Die weiteren Top-Asse, darunter Weltmeister Marco Koch, konnten nicht stechen. "Einige der Etablierten hatten ein paar Probleme hier, teilweise auch wegen der vernünftigen und logischen Umstellungen ihres Trainings nach den Olympischen Spielen", meint Lambertz, der trotzdem mehr von Koch erwartet hätte.
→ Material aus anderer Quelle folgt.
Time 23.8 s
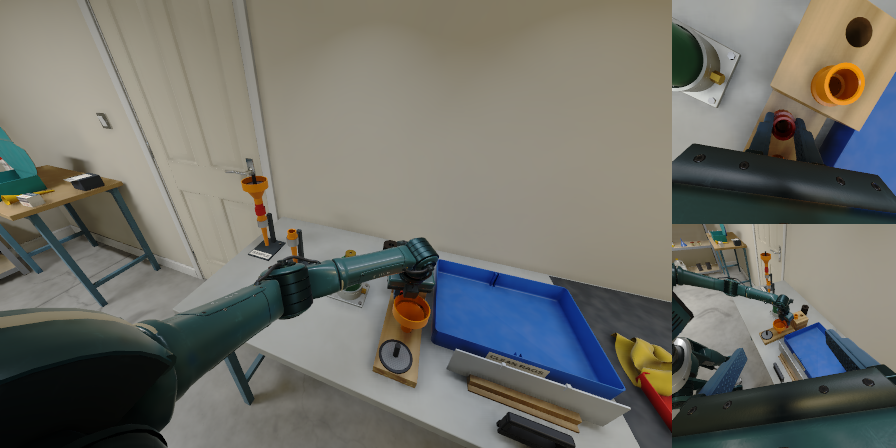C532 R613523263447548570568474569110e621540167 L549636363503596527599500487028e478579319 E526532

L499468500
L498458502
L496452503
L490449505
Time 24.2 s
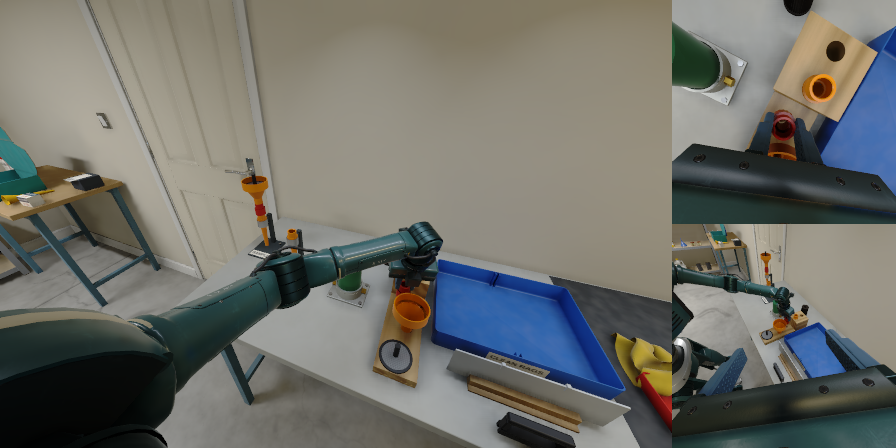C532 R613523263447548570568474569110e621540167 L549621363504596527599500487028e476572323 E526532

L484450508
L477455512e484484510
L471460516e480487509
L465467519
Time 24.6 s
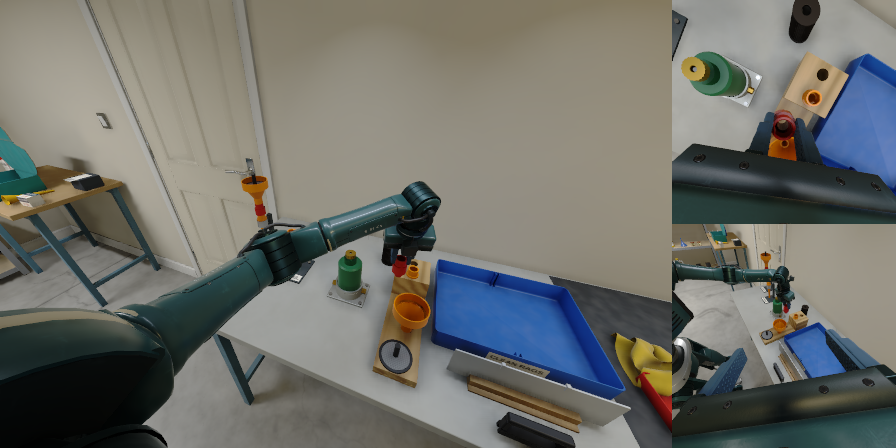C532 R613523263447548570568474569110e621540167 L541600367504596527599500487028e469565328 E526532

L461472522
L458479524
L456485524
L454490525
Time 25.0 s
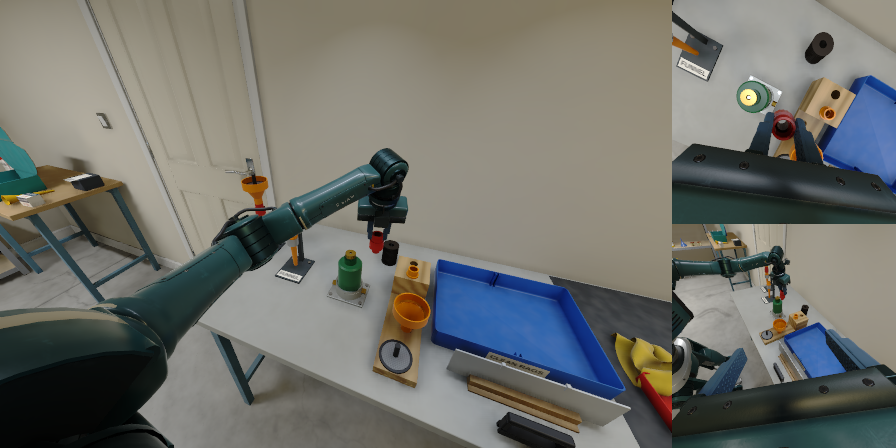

Nach der Umstellung des Krafttraining sei hier damit zu rechnen gewesen, dass er noch einige Probleme hat. "Aber er hatte jetzt noch einmal fünf Wochen Zeit sich zu erholen, da haben wir alle - ich, Marco, sein Heimtrainer - gehofft, dass es hier noch einmal zu einer Zeitverbesserung kommt."
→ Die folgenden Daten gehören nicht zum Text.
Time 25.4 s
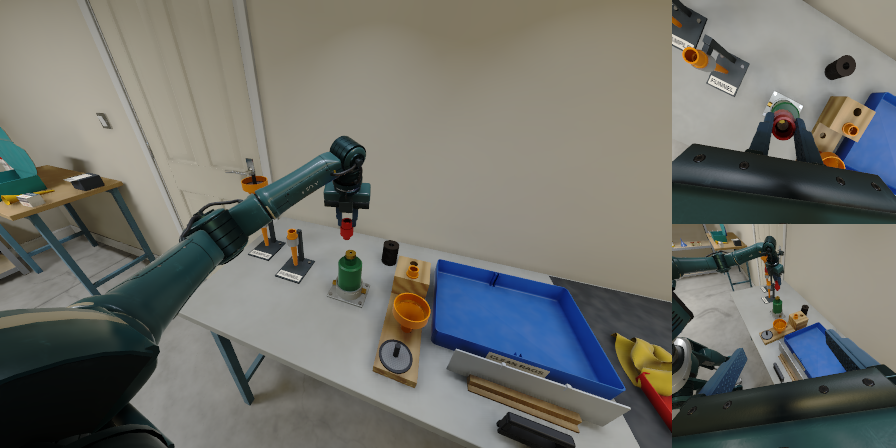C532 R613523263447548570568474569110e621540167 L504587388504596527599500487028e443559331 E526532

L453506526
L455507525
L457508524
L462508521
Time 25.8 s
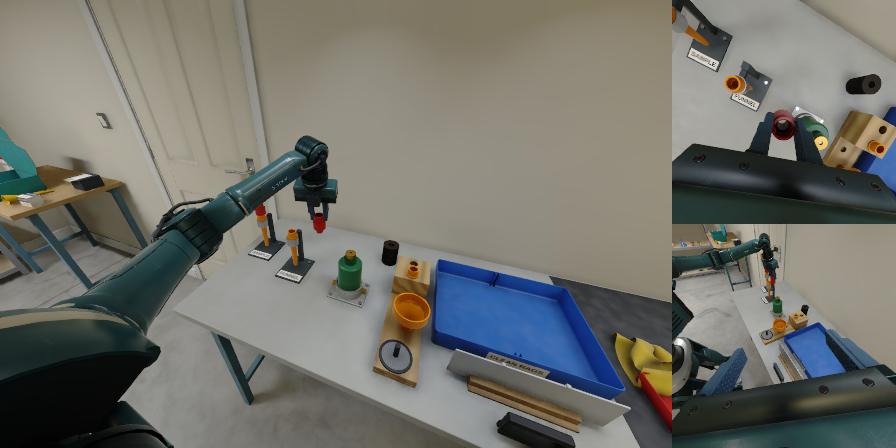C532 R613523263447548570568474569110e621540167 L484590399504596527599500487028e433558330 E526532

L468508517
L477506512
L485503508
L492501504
Koch hatte bei den Deutschen Meisterschaften in 2:08,69 Minuten den Titel geholt, war aber in Budapest im Halbfinale in 2:09,61 Minuten auf Platz elf ausgeschieden. Insgesamt sieht Lambertz noch Verbesserungsbedarf bei der Konstanz der Athleten. "Da, wo wir alle unsere Hausaufgaben noch besser machen müssen, ist bei der der Wiederholbarkeit unserer Leistungen", so der Bundestrainer. Durch den kurzen Zeitraum von nur fünf Wochen zwischen Deutschen Meisterschaften und Weltmeisterschaften hatten die Athleten kaum Chancen für einen erneuten Leistungsaufbau, sondern mussten ihr Niveau zu den Weltmeisterschaften hinretten. Im kommenden Jahr wird es einen neuen Qualifikationsmodus geben, dies ist von der sportlichen Führung des DSV bereits fest eingeplant.
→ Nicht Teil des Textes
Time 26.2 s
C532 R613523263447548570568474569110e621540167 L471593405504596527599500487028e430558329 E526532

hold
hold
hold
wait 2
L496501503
Budapest war der zwar nur der erste wichtige Zwischenstopp auf dem Weg zu den Olympischen Spielen 2020. Mit Weltrekorden am Fließband ließen es die Spitzenschwimmer aber schon richtig krachen. Da wird es schwer für die deutschen Schwimmer dranzubleiben. "So richtig rangerückt sind wir hier jetzt noch nicht", meint auch Lambertz. "Der Abstand ist im Moment noch so, wie er zuvor auch war. Aber es ist ganz normal und logisch, dass wir, wenn wir erkennen, wo unsere Baustellen liegen, diese aufarbeiten müssen. Und das geht nunmal nicht innerhalb von vier oder fünf Monaten", so Lambertz. "Deshalb sind wir nach wie vor überzeugt, die richtigen Wege zu gehen und die richtigen Schritte zu machen."